On 8/9/05, Torkel Franzen <***> wrote:

> Thus, suppose we define a set A of natural numbers by
>
>   k is in A if and only if k is in every set of natural numbers
>   that contains 5 and is closed under the operation x->x+8.
>
> Since we are here defining A by quantifying over a collection of sets
> containing A, the definition is impredicative. You will notice that
> there is no self-application here, no set of all sets or anything
> of the kind.

However, we will also notice that the set A already existed before
this definition was given.  So in some sense, the definition does
nothing but pick out the set.   I think the sort of thing people
are concerned about here will involve a different sort of
"definition" akin more to a "construction" in which the
definition in some sense has the power to "bring into being",
rather than just "pick out", the pre-existing object in question.

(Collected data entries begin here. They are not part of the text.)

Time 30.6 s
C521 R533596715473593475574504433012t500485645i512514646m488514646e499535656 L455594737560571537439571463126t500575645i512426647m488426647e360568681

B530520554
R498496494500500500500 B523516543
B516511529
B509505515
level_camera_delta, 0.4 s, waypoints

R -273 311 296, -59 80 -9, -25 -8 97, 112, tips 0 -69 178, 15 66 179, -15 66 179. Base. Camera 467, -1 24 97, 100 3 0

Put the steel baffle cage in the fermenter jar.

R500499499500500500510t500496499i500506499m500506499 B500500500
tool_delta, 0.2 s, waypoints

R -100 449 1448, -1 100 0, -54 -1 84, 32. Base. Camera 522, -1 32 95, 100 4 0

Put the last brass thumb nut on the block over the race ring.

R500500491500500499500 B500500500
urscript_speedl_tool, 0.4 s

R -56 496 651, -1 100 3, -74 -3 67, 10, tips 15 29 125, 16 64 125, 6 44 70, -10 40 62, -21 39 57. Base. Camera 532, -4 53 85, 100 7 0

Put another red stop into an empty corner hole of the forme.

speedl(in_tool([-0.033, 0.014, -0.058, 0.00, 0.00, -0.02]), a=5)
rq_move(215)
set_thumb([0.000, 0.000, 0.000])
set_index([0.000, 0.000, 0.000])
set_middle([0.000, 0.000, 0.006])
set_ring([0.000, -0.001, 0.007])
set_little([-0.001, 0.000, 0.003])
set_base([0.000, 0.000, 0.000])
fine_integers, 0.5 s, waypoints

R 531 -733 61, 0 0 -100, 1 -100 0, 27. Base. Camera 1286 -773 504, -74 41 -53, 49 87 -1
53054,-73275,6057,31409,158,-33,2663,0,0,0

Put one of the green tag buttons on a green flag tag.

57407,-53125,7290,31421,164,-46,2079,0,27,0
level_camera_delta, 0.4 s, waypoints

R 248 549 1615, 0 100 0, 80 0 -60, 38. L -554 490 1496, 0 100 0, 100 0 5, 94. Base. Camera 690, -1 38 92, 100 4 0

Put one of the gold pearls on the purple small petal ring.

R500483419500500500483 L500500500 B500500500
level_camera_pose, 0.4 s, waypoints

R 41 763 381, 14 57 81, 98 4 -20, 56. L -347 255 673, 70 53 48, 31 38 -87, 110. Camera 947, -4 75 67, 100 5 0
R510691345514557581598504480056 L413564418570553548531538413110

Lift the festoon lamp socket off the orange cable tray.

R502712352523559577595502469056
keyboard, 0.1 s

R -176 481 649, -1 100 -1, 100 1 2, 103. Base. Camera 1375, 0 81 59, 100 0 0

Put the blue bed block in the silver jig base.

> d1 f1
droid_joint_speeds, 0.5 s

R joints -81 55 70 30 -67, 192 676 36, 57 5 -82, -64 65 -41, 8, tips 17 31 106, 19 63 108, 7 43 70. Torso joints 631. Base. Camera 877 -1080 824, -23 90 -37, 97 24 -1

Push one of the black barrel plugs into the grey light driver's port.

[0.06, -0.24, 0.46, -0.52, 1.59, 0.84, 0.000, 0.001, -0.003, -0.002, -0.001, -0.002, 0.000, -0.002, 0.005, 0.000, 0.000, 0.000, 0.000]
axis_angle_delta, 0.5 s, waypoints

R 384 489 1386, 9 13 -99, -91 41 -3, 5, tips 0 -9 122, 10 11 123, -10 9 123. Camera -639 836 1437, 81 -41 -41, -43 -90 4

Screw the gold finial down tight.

> In this case, A can also be defined by a purely arithmetical condition
> (illustrating that impredicativity is not a property of objects, but of
> definitions).

But this does seem to suggest a natural definition of impredicative
object: one all of whose definitions are impredicative.
Although perhaps that definition then has no instances?

> >Perhaps, then we can get back to
> >RR and his claim that "organisms are full of such impredicativities".
>
> That's a different matter. I suspect that Rosen's reference to
> "impredicativities" is best understood as loosely based on some
> perceived analogy with (what he took to be) the logical usage, so that
> studying impredicativity in the sense that the term is actually used in
> logic and philosophy is of no help in understanding his writings.

Is there any possibility that Rosen's use of "impredicativity" can be
made at all precise?  Surely there is more to it than loose analogy?